Only problem: the softer bass instruments can get covered up by the midrange and lose their pitch. If a bass instrument has a lot of harmonics, sure you can hear it clearly, but if it's a bass guitar (without distortion) or double bass and it's not playing forte it just gets lost under the midrange and the pitch disappears. This is a pretty significant problem as a lot of classical music recordings are unnaturally light in the bass (apparently those recording engineers aren't bass heads). I'm hoping the bass will improve with burn-in.

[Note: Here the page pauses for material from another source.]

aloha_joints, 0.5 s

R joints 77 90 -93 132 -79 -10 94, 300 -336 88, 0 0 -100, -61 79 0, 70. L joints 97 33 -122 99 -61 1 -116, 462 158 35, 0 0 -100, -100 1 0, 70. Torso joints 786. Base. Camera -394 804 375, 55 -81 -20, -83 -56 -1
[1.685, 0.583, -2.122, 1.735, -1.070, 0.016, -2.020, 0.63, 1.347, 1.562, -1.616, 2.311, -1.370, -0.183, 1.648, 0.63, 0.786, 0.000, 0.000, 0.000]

Regarding cabling, power, etc.

- I use parallel capacitance for power conditioning, using boxes that plug into the wall. They have 10 uF capacitors, chosen for best sound by Igor, between hot and neutral, hot and ground, and neutral and group, so 30 uF each. I have about 12 of these boxes around my apartment, giving 360 uF of parallel capacitance, but that doesn't count the system circuit, which has another 100 uF between neutral and hot, and hot and ground (the system circuit skips the neutral-to-ground caps to avoid hum). I use power cords by Igor, which he sells for $850, and the other members of the NJAS say it would take $3000-5000 to duplicate their performance in stock items. I use interconnects without a traditional shield, but instead use ERS fabric to absorb RFI. They are low capacitance given that they don't have a shield. 

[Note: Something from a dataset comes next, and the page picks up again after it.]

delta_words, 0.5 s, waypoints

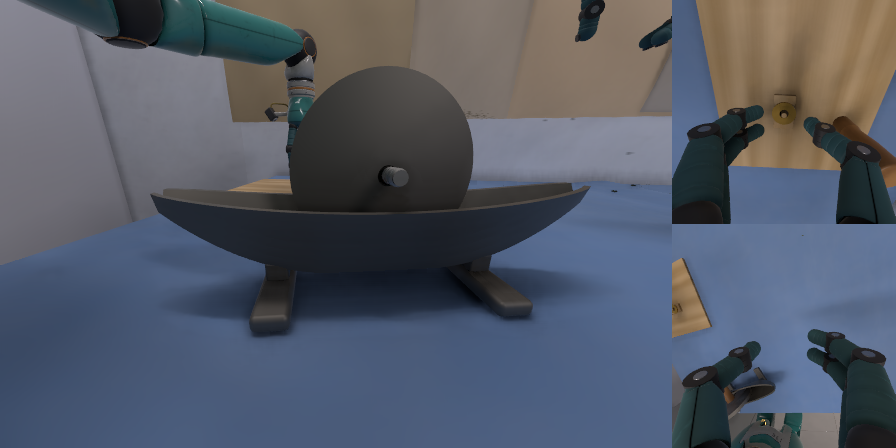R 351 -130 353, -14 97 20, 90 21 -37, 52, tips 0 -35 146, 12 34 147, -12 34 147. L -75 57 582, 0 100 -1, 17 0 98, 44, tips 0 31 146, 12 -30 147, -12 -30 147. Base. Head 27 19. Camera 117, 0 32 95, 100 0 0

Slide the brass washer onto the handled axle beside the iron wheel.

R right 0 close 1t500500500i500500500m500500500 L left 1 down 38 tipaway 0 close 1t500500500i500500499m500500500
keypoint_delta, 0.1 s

I also have the DSDAC as well as my Aurender N100 sitting on a vibration damping solution created by Igor... squash balls sitting in little cups filled with damping material. His experiments showed him that pneumatic support sounds best, and squash balls work perfectly as long as you sit them in a little dollup of damping material to inhibit resonance modes within the rubber walls of the ball. The DS DAC and the Aurender are each sitting on six squash balls. 

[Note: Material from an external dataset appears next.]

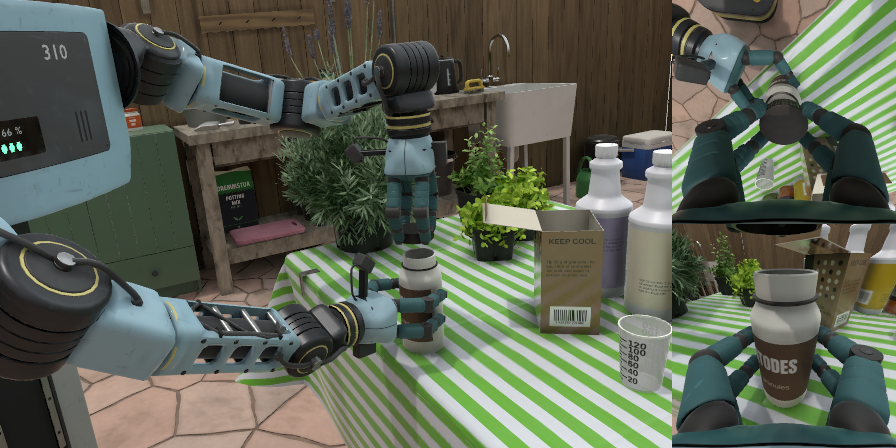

@jmeyers When I was in college, I took a course in audio engineering from James Boyk, a pianist/recording engineer. He used to say that no measurement has ever been found that correlates with sound quality. He typically judged tubes and analog as performing better than solid state and digital, and when he said the sound quality was "good", he meant it faithfully reproduced the live sound. He had a lot of experience in recording sessions hearing both the live sound, and then hearing the reproduced sound in the control room, back-to-back. He did consulting for Sheffield Lab, and if you are familiar with their recordings, you will know they are very high resolution, very dynamic (micro- and macro-). 

Specifically about the PS Audio, the fact the it has an output transformer might be related to the measured harmonic distortion. It doesn't prevent the PS Audio from having high resolution, but I don't have a more technical explanation than that.

I'm the OP. I've listened for a while and given it a few hundred hours of burn-in just in case that was needed. I'm giving up on it for two reasons: too bright, and weak bass (poor pitch definition). I'm using it with a headphone system, mostly: a classic LCD-2 and an LCD-X, together with a custom 12AU7/FET headphone amplifier that is very extended and powerful. 

I sensed it as too bright. For instance, in chamber music, the instruments in the upper registers tended to stand out much more than the lower instruments. Or in a piece by Chopin, the pianist's right hand dominated the texture far too much. 

The bass had poor pitch definition. First, the midbass was recessed. I could barely hear some midbass notes in classical pieces. Easier in rock, but didn't really provide a firm foundation. The deep bass sounded like an unpitched thump (poor pitch definition).

The brightness is not really a "bad" thing--maybe it's a good system match for darker speakers. I don't know how to explain the bass problems.

The Music Room says they will accept returns with a smallish restocking fee, but I'm not sure what the time limit is. I'm at 29 days since ordering it.

@shooter41 Do you have aftermarket cables on your Hifiman or Focals? I have a very good cable by Igor Kuznetsoff of the NJ Audiophile Society on my Audeze phones. I tried the Focal Clear OG recently but had only the stock cable, and it wasn't anywhere close to the Audeze LCD-X with Igor's cable in resolution and microdynamics. But I suspect it's not a fair comparison until I get an equally good cable.